Weizsäcker: Der Mais ist nicht mehr derselbe und die Gegend, in die er kommt, ist auch nicht mehr dieselbe, ganz abgesehen vom Klima, das sich geändert hat. Wie ein Mensch, der aus dem Tiefschlaf erwacht, nicht zu Hochleistungen fähig ist, wird auch dieser Mais nicht in bester Verfassung sein. Man wird ihm also auf die Sprünge helfen müssen. Baut man ihn aber ein paar Mal unter optimalen Bedingungen an, so wird er zum zahmen Mais, der auf optimale Bedingungen angewiesen ist. Zu meinen, man könne Saatgut straflos aus dem lebenden Zusammenhang in die Tiefkühltruhe exilieren, ist eine Illusion. Und dazu kommt, dass mit den chemisch oder gentechnisch manipulierten Hochleistungssorten ganz neue Anbaumethoden notwendig geworden sind, die äußerst kapitalintensiv und daher für die Armen unzugänglich sind, weil diese sich weder die Chemie, noch Bewässerungssysteme leisten können.

die furche: Und die Armen - das habe ich in allen Teilen der Welt gesehen - sind mehrheitlich weiblich.

Weizsäcker: Ja, genau. Und das ist auch der Grund, warum die Bäuerinnen weltweit anfangen, ihre Stimme zu erheben. Sie haben begriffen, dass der Hunger gemacht wird, dass da irgendwo Leute sitzen, Konferenzen abhalten und von Armutsbekämpfung reden, in Wahrheit aber nur an die Profite der Großkonzerne denken und weitere Hungersnöte produzieren.

die furche: Welche Argumente stehen da auf der anderen Seite?

Weizsäcker: Es ist ja an sich schon abenteuerlich genug, dass man Saatgut herstellt und absichtlich unfruchtbar macht. Das heißt: Du kannst das Zeug nach der erstmaligen Aussaat zwar noch essen, aber nicht mehr aussäen. Wenn eine Firma, die ein Patent auf eine solche Sorte besitzt, also ein Patent auf den Stopp des Gottesgeschenkes Fruchtbarkeit, dann auch noch erklärt, das sei der eigentliche Innovationsschritt, da es die dummen, fortschrittsfeindlichen Bauern weltweit dazu zwinge, sich jetzt endlich der technologischen Zukunft zu öffnen, dann würde ich sagen, ist das blanker Zynismus. Und wenn die Frauen der Welt anfangen, sich dagegen zu wehren, kann ich nur sagen: endlich!

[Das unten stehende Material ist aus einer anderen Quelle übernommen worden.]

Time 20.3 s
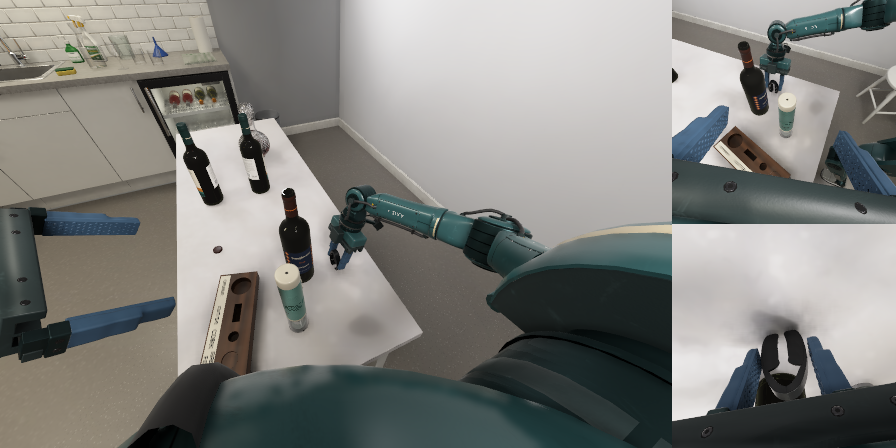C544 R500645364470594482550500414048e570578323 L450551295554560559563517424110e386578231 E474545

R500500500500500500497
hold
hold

Das Gespräch führte Dolores Bauer.

Zur Person: Brillante Intelligenz und herber Charme

"Brillante Intelligenz, enormer Einsatz, herber Charme" - diese Begriffe fallen einer alten Freundin spontan zur Person Christine von Weizsäcker ein. Eine interessante Kombination. Noch während ihres Biologie-Studiums in Edinburgh lernt sie den Biologen Ernst Ulrich von Weizsäcker kennen und heiratet in den berühmten deutschen Weizsäcker-Clan ein, der es der ehrgeizigen jungen Dame nicht immer leicht gemacht haben dürfte. Trotz ihrer fünf Kinder gelingt es ihr, sich in Fachkreisen einen Namen zu machen, wenn dieser auch wegen ihres Engagements in Sachen Ökologie nicht immer nur positiv besetzt war und ist.

Sie ist Sprecherin von "Ecoropa" bei allen UNO-Konferenzen, wo es um den Komplex Biodiversität geht. Vor drei Jahren gründete sie gemeinsam mit anderen Frauen die Bewegung "Divers Women für Diversity". Ziel ist eine weltweite Vernetzung von Frauen für die Erhaltung der Vielfalt des Lebens. "Die Biodiversität - Vielfalt des Lebens Erhaltung und Entfaltung" ist auch das Thema der "GLOBArt Academy" (30.8-2.9. in Pernegg, Niederösterreich), an der Frau von Weizsäcker mitwirkt.